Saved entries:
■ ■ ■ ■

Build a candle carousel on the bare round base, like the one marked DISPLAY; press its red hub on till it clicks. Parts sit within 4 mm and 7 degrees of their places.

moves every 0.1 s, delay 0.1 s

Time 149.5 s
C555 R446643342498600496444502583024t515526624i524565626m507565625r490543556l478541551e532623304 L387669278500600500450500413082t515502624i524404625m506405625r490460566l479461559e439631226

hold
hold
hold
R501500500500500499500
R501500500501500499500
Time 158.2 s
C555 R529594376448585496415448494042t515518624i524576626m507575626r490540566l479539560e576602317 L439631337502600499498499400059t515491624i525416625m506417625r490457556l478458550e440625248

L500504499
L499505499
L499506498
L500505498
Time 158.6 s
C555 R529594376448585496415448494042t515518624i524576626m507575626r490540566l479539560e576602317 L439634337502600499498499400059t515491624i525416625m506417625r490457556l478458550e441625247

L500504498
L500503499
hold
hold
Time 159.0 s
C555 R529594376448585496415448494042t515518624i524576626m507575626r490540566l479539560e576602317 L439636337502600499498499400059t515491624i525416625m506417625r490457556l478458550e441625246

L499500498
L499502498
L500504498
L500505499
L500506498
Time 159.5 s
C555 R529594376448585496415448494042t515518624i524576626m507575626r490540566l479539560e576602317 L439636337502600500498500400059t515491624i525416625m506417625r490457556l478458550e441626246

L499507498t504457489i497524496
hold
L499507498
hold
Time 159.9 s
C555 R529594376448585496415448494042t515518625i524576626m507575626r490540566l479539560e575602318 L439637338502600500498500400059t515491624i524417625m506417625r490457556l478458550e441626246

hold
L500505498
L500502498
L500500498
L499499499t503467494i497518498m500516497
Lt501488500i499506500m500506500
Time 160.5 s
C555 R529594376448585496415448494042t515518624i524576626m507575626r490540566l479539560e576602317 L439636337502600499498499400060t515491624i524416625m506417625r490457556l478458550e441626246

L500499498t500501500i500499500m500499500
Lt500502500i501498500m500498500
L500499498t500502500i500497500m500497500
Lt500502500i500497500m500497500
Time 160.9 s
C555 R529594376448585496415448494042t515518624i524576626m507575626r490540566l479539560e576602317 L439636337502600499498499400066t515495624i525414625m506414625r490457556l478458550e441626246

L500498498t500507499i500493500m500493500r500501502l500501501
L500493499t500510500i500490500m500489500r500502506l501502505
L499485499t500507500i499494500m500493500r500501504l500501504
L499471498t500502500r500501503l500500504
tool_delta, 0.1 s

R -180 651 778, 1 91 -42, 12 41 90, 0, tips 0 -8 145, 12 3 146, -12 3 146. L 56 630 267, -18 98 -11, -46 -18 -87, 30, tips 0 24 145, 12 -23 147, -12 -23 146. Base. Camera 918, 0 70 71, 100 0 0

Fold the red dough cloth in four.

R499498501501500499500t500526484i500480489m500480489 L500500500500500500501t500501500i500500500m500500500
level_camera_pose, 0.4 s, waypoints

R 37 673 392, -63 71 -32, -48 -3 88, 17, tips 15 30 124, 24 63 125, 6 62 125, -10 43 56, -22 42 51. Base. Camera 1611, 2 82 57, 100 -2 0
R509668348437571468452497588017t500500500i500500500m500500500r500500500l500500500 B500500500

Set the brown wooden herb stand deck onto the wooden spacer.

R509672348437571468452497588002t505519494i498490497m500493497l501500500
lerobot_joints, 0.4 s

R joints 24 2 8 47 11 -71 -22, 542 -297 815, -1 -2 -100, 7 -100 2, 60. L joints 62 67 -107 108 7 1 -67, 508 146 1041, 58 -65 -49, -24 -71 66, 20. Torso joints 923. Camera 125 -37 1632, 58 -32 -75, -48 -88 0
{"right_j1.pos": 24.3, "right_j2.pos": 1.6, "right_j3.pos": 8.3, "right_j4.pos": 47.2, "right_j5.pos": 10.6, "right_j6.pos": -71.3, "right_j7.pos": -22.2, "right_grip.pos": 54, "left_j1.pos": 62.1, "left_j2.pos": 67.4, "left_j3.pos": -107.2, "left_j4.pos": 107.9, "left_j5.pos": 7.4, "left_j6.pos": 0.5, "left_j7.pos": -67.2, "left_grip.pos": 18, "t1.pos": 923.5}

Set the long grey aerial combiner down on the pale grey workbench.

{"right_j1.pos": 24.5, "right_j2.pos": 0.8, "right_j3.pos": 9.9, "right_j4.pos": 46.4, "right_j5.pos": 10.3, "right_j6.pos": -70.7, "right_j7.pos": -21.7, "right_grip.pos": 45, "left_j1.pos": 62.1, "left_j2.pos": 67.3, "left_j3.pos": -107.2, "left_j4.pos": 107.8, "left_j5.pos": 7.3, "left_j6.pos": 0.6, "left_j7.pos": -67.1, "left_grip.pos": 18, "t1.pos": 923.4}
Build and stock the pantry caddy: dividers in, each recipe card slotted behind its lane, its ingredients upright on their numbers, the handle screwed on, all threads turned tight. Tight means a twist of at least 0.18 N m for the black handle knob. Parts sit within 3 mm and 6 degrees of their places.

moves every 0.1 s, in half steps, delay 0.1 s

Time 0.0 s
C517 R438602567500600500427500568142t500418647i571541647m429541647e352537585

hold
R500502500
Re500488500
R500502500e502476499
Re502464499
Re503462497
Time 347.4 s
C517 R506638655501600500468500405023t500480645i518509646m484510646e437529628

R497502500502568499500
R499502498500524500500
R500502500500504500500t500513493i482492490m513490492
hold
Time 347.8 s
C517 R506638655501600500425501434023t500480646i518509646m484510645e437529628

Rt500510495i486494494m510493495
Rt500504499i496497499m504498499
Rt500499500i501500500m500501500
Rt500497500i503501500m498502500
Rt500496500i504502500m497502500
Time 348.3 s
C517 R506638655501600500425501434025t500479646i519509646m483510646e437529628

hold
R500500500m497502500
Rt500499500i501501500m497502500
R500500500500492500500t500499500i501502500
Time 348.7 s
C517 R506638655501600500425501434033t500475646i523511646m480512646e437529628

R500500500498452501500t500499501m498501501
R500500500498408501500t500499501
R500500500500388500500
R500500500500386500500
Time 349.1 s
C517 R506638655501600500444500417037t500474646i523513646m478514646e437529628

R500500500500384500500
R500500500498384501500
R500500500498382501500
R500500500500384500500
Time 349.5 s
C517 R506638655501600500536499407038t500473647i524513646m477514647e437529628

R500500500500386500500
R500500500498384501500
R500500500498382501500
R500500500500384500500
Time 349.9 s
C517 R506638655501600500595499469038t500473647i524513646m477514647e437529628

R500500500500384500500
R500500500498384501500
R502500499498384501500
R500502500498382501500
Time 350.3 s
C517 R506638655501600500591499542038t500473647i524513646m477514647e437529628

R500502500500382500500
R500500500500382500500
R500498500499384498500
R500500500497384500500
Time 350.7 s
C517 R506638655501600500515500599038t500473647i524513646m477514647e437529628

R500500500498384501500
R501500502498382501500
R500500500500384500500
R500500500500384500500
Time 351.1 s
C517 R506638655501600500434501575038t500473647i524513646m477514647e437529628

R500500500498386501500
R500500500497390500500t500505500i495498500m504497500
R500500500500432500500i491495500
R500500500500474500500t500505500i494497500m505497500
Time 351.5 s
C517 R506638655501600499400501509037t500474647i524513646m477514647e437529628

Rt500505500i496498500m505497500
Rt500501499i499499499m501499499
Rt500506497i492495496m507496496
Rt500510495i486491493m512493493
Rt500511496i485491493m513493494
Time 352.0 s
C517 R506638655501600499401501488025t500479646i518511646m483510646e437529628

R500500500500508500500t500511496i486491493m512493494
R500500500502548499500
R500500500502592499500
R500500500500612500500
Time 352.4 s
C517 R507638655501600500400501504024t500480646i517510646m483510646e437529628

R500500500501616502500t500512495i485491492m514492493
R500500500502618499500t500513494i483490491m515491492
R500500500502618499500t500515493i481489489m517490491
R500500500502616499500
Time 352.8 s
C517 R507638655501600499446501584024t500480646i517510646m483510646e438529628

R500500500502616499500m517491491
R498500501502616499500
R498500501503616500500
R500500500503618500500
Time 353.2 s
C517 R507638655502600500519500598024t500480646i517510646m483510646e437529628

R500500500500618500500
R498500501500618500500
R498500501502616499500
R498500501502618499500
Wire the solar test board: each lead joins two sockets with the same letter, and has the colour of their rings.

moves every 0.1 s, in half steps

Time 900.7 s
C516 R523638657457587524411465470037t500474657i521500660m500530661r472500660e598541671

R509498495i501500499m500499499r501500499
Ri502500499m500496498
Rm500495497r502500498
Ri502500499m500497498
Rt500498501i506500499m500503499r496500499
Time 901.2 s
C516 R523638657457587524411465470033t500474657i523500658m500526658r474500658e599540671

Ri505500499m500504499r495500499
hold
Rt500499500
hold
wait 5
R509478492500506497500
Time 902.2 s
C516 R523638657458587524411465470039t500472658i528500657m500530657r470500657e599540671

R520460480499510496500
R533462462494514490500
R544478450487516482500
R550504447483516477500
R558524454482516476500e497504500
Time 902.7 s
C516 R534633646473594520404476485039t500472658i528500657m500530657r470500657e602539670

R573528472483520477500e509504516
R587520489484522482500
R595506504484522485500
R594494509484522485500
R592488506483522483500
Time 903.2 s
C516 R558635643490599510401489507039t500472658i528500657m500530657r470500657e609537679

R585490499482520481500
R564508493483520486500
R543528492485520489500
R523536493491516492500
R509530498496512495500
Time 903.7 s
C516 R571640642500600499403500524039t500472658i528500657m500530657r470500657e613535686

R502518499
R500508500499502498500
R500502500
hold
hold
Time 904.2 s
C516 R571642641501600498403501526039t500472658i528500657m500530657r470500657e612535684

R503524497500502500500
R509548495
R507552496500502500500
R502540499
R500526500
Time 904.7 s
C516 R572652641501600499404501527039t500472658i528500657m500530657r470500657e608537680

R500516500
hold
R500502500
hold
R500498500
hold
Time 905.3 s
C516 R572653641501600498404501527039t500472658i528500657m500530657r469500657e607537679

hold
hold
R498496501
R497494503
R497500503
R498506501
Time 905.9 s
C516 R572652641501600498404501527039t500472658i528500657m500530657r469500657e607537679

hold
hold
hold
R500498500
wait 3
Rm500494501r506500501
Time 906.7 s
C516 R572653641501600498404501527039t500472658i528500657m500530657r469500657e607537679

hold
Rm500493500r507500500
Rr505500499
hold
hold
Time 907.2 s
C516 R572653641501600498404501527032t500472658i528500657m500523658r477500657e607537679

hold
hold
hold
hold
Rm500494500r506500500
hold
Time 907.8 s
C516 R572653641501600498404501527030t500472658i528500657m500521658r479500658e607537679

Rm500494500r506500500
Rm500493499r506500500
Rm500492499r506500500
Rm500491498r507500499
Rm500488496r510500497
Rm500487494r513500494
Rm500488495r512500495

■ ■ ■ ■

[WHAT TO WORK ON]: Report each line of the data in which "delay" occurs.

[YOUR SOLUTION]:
moves every 0.1 s, delay 0.1 s
moves every 0.1 s, in half steps, delay 0.1 s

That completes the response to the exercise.